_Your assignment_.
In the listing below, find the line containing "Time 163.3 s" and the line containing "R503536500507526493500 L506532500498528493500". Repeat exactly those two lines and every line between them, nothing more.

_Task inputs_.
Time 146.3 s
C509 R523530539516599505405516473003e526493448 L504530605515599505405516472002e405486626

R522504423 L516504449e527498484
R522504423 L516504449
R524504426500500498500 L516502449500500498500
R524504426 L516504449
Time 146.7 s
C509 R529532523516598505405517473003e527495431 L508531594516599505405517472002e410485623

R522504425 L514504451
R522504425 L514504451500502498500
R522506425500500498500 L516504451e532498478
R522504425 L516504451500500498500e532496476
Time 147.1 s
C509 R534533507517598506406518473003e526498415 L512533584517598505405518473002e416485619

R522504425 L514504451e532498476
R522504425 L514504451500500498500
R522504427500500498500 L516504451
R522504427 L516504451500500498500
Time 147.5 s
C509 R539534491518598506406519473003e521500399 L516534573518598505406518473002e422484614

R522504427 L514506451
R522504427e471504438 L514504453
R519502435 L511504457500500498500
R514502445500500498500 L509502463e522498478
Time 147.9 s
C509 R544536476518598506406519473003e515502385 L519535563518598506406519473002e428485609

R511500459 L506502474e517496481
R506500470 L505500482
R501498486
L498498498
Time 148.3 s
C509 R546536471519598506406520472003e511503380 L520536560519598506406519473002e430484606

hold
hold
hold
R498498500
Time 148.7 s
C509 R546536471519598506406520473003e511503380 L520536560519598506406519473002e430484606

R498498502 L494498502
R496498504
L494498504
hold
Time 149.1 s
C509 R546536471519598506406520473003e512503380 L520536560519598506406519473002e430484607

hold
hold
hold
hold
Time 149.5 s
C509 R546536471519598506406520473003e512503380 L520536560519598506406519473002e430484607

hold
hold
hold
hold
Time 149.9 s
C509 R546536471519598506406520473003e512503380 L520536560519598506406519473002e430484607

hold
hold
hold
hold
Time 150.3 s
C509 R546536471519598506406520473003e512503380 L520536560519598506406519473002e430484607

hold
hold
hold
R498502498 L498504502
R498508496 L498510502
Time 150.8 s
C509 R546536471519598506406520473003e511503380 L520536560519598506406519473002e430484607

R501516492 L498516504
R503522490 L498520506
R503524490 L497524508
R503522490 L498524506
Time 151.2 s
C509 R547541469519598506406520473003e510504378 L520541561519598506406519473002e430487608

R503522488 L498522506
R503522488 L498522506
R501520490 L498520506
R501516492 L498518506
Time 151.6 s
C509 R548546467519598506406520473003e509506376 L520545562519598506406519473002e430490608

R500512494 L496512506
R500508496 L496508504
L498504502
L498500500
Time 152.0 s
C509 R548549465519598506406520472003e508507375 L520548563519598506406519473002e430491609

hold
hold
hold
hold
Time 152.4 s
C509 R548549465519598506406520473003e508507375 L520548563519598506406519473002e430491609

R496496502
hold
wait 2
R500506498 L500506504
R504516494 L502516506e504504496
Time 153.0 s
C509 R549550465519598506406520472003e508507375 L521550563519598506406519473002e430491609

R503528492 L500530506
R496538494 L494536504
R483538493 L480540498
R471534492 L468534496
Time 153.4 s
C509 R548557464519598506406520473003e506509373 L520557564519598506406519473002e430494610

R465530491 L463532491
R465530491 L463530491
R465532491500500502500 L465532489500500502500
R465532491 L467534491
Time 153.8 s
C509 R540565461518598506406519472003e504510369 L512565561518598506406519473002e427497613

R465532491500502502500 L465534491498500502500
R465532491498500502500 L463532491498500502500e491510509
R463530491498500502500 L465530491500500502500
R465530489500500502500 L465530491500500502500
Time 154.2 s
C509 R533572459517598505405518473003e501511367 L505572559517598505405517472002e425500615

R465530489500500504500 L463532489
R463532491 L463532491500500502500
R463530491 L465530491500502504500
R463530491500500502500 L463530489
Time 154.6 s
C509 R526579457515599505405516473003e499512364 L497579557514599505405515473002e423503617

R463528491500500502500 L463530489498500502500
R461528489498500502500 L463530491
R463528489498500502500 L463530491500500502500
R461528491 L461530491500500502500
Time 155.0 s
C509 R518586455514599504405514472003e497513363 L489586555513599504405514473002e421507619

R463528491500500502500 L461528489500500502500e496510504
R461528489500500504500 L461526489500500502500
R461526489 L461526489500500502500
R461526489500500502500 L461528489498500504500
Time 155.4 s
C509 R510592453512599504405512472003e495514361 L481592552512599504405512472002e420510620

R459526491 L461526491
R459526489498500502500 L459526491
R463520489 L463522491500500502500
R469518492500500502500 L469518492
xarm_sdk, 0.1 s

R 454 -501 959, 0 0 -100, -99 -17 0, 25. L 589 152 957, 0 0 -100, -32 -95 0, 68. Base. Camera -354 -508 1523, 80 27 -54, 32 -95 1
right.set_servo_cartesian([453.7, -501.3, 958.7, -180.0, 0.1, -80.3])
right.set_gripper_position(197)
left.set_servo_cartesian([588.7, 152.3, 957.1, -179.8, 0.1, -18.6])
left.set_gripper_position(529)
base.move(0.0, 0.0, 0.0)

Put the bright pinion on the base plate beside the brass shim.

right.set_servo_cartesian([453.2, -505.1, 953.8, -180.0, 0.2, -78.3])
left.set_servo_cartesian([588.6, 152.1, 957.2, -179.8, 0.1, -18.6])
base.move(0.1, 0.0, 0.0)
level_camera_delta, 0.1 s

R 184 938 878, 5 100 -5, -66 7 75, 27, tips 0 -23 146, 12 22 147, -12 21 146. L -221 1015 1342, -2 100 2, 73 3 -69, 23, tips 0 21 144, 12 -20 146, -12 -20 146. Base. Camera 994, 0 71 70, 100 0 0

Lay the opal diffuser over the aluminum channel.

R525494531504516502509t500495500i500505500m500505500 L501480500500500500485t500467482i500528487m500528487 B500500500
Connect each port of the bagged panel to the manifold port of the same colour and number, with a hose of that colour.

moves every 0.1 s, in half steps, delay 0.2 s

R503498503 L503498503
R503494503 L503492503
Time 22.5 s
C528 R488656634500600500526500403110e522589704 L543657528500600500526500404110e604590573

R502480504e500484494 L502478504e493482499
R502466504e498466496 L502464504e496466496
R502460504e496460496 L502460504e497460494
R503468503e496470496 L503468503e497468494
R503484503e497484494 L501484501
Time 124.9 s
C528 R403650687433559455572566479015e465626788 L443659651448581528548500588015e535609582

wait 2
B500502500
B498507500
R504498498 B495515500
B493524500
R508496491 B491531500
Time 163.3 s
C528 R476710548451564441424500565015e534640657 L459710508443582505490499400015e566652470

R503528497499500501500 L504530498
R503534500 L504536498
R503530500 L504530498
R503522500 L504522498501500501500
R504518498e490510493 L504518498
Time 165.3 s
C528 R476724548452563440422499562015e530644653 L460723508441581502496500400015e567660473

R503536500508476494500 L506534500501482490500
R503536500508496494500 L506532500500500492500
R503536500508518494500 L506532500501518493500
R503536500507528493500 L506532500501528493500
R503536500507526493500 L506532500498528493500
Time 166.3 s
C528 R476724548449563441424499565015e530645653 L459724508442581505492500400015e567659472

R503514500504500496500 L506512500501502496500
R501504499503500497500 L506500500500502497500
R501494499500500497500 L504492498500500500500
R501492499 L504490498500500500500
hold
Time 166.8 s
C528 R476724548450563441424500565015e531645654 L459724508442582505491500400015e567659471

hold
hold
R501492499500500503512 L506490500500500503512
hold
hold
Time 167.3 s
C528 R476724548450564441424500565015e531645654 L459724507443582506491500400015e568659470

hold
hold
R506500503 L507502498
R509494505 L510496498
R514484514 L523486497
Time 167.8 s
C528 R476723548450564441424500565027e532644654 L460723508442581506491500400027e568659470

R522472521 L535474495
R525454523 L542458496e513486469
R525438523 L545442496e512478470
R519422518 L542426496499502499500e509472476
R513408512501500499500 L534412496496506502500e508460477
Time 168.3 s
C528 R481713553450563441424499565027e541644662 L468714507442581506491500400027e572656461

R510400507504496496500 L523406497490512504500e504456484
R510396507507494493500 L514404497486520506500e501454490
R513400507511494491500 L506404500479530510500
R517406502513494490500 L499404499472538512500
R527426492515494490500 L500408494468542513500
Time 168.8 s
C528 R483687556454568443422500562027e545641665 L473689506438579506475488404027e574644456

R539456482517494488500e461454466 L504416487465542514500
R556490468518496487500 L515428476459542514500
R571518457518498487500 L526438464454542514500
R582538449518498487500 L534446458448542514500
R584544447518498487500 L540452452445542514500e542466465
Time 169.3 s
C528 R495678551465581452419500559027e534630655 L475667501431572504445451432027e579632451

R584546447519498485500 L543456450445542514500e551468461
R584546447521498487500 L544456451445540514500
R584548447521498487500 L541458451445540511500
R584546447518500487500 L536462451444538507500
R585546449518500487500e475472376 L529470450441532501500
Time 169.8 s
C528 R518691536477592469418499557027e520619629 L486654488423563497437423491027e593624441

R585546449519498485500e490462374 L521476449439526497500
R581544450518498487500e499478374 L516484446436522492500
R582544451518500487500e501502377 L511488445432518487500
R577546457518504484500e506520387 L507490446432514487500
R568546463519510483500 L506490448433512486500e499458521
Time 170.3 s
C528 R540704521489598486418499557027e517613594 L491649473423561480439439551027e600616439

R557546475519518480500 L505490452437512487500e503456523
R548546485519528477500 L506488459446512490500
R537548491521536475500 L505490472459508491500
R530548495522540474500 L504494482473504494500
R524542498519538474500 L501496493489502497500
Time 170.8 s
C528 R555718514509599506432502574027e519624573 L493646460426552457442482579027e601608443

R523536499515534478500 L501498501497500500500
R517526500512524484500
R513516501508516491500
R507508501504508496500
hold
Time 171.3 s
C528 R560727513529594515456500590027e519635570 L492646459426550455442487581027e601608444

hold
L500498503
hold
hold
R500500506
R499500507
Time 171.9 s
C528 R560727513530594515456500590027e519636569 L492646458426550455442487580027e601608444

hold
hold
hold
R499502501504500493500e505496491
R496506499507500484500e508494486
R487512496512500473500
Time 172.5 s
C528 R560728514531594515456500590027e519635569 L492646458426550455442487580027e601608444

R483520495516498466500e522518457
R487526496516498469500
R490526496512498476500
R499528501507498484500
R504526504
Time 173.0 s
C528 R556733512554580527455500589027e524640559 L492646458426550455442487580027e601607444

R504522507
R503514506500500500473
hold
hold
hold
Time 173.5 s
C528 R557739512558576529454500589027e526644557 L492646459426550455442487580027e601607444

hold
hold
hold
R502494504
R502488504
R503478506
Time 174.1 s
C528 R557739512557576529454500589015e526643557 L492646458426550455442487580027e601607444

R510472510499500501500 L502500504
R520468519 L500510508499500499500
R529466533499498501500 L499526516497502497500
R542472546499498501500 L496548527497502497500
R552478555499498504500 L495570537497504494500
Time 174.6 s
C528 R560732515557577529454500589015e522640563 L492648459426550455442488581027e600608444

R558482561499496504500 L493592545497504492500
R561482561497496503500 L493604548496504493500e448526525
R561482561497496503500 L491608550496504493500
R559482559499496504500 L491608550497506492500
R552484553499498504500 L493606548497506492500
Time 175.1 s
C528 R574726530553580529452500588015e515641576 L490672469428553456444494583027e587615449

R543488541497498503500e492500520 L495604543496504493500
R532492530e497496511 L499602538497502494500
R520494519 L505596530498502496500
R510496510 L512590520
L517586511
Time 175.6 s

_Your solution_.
Time 163.3 s
C528 R476710548451564441424500565015e534640657 L459710508443582505490499400015e566652470

R503528497499500501500 L504530498
R503534500 L504536498
R503530500 L504530498
R503522500 L504522498501500501500
R504518498e490510493 L504518498
Time 165.3 s
C528 R476724548452563440422499562015e530644653 L460723508441581502496500400015e567660473

R503536500508476494500 L506534500501482490500
R503536500508496494500 L506532500500500492500
R503536500508518494500 L506532500501518493500
R503536500507528493500 L506532500501528493500
R503536500507526493500 L506532500498528493500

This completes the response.